The introduction of highly active antiretroviral therapy (HAART) dramatically improved the
survival of patients with HIV in the US. The effectiveness of HAART in routine care is
determined by the success with which patients are able to follow certain crucial Steps of
HIV Care. This 'Steps of HIV Care' framework is based on the CDC's "Serostatus Approach to
Fighting the HIV Epidemic," which has been overlaid with patient and process of care
factors. It includes 1) access outpatient care, 2) utilize care and treatment services, and
3) adhere to care, including medications and appointments.
Inclusion Criteria:
- A new diagnosis of HIV infection, defined as diagnosed with HIV less than 3 months
before the current diagnosis AND not yet having completed a regularly scheduled
outpatient primary medical care visit for HIV.
- Ability to speak English or Spanish. Ability to provide informed consent (or have a
representative able to do so). Age greater than or equal to 18 years.

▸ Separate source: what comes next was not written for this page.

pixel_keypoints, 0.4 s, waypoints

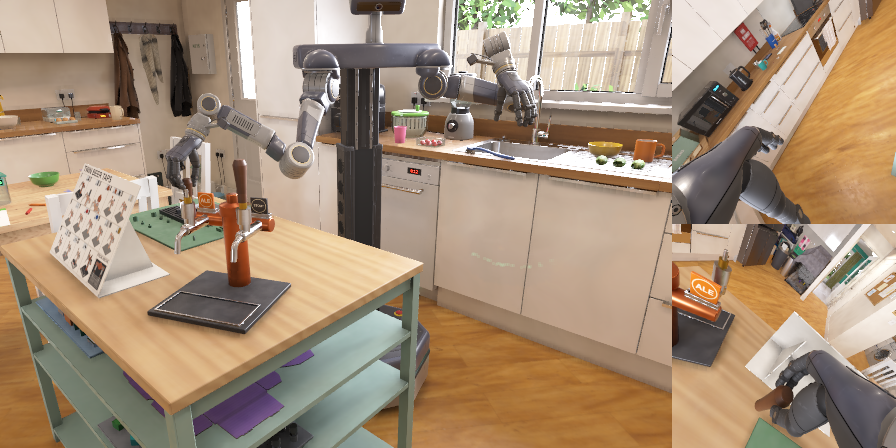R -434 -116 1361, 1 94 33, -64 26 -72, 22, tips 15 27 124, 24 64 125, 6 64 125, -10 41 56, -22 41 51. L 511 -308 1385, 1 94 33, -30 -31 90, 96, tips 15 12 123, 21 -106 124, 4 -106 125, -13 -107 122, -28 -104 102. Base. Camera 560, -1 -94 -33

- Adherence Sub-Study. Persons in the Steps of HIV Care Cohort Study and prescribed
HAART at either Thomas Street Health Center, the Northwest Health Center, or the
Michael E. DeBakey VA HIV Clinic. Using or planning on using the Thomas Street Health
Center, Northwest Health Center or the Michael E. DeBakey VA pharmacy to fill their
prescriptions for HAART. On HAART for less than 6 months at the time of enrollment
into the sub-study.
- Qualitative Sub-Study Persons in Steps of HIV Care Cohort. Willing and cognitively
able to complete the interview, in the eyes of the investigator or the research team.
Exclusion Criteria:
- Persons diagnosed with HIV more than 3 months before the current diagnosis will be
excluded, as will persons diagnosed with HIV less than 3 months before the current
diagnosis who have seen an outpatient provider for HIV care at a regularly scheduled
visit.
- Patients with dementia, active psychosis, or other conditions that will not allow
them to accurately complete the interview will be followed separately from the main
cohort, provided informed consent can be obtained from their representative.
- Since the instruments are interviewer-administered, illiterate patients will not be
excluded; in that circumstance, the research staff will read the informed consent
documents to the potential participant.
- Patients who speak neither English nor Spanish will be excluded, since the informed
consent and survey instruments will be available in only those languages. Pregnant
women will not be excluded, as the study poses no risk to the fetus.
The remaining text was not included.